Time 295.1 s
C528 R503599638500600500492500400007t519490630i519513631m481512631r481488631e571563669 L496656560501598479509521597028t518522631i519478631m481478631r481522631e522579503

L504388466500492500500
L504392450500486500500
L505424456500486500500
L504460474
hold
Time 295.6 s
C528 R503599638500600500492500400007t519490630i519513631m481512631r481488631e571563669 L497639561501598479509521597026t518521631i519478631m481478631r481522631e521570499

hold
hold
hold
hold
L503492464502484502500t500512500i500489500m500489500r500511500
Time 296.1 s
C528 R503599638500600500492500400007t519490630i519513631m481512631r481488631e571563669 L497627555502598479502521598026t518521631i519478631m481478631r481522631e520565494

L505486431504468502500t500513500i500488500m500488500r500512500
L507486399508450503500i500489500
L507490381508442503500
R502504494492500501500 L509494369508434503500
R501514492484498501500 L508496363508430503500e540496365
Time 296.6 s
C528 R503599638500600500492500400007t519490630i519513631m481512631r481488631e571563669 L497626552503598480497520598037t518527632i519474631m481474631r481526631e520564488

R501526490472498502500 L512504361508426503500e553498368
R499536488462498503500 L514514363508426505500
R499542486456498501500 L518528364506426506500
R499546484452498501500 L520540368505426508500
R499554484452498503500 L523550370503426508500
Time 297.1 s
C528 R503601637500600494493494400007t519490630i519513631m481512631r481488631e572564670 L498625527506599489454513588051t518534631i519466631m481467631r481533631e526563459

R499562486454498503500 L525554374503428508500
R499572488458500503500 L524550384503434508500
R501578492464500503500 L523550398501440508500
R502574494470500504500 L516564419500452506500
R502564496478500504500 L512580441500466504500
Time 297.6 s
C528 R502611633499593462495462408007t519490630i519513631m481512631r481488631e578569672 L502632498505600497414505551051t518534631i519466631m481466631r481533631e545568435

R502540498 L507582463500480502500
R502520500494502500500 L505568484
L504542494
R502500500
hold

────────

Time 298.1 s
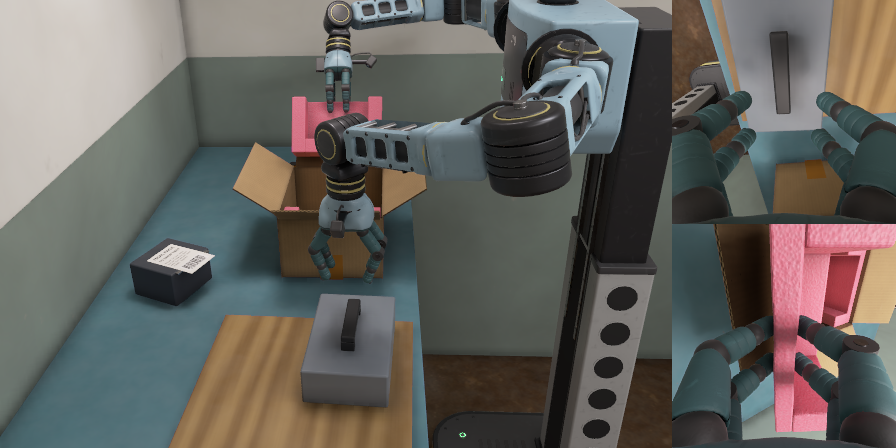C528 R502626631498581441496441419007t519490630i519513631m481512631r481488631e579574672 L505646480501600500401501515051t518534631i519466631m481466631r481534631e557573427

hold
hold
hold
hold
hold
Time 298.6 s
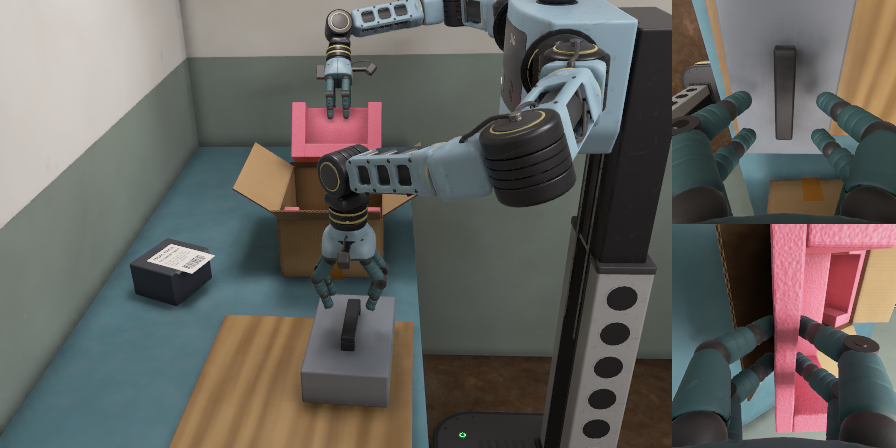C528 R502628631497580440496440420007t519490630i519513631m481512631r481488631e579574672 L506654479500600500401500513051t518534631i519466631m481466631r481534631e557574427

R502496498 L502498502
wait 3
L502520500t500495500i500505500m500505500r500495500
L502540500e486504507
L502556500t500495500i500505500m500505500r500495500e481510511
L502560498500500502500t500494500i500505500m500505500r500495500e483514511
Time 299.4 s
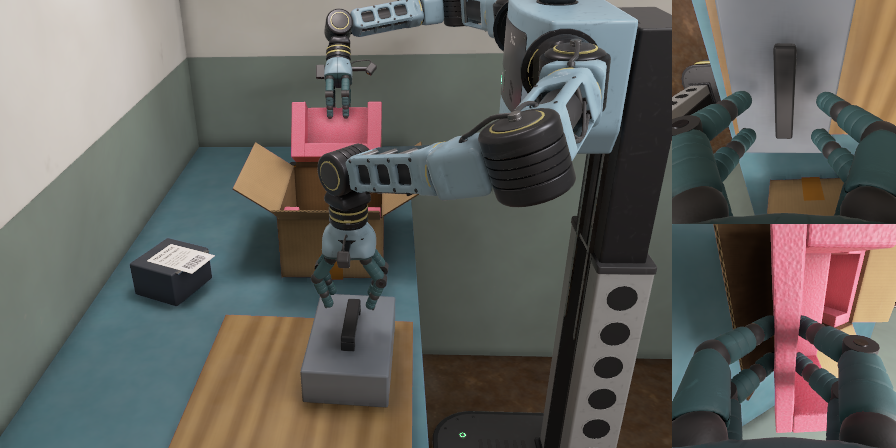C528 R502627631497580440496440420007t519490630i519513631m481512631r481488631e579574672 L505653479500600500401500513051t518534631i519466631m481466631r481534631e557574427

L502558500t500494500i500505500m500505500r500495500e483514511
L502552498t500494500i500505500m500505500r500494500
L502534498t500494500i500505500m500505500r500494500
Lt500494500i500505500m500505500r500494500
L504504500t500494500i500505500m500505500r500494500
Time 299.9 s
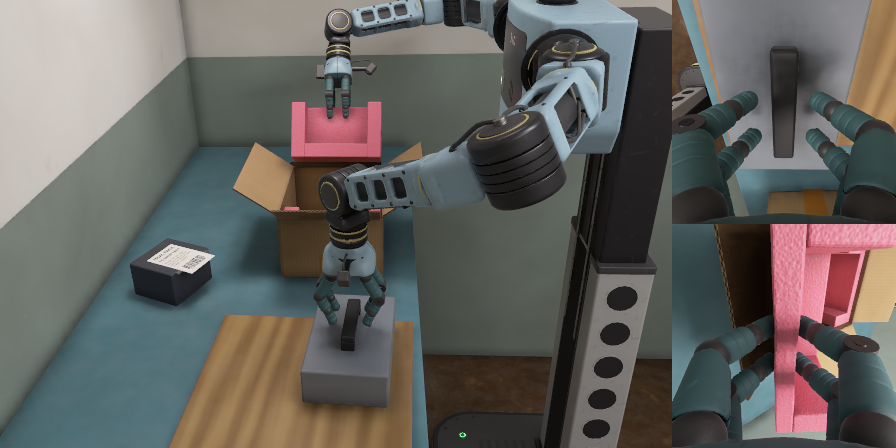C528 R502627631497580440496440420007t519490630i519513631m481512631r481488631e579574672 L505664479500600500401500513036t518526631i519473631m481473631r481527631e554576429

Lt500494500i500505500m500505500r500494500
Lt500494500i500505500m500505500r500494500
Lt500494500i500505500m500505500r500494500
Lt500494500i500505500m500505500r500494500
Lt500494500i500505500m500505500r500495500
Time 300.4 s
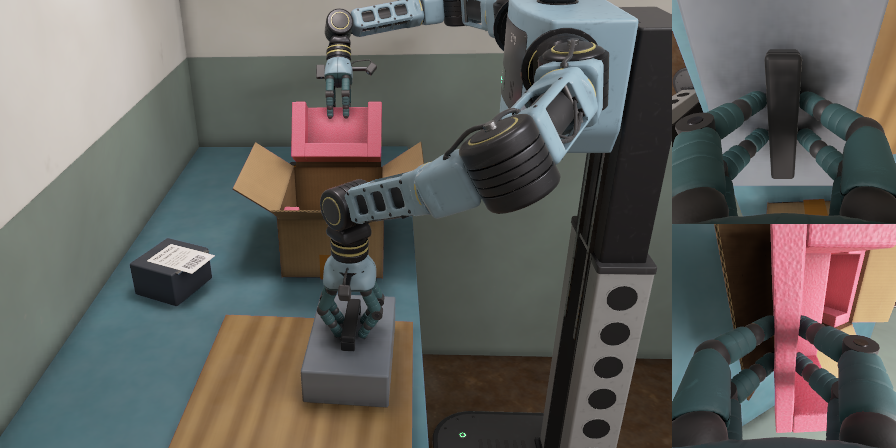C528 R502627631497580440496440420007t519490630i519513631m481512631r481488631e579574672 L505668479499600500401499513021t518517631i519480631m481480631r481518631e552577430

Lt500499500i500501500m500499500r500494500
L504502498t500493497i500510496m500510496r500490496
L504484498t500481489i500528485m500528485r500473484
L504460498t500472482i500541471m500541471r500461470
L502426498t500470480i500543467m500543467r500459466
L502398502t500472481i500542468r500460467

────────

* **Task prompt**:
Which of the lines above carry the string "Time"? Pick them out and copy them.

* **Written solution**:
Time 295.1 s
Time 295.6 s
Time 296.1 s
Time 296.6 s
Time 297.1 s
Time 297.6 s
Time 298.1 s
Time 298.6 s
Time 299.4 s
Time 299.9 s
Time 300.4 s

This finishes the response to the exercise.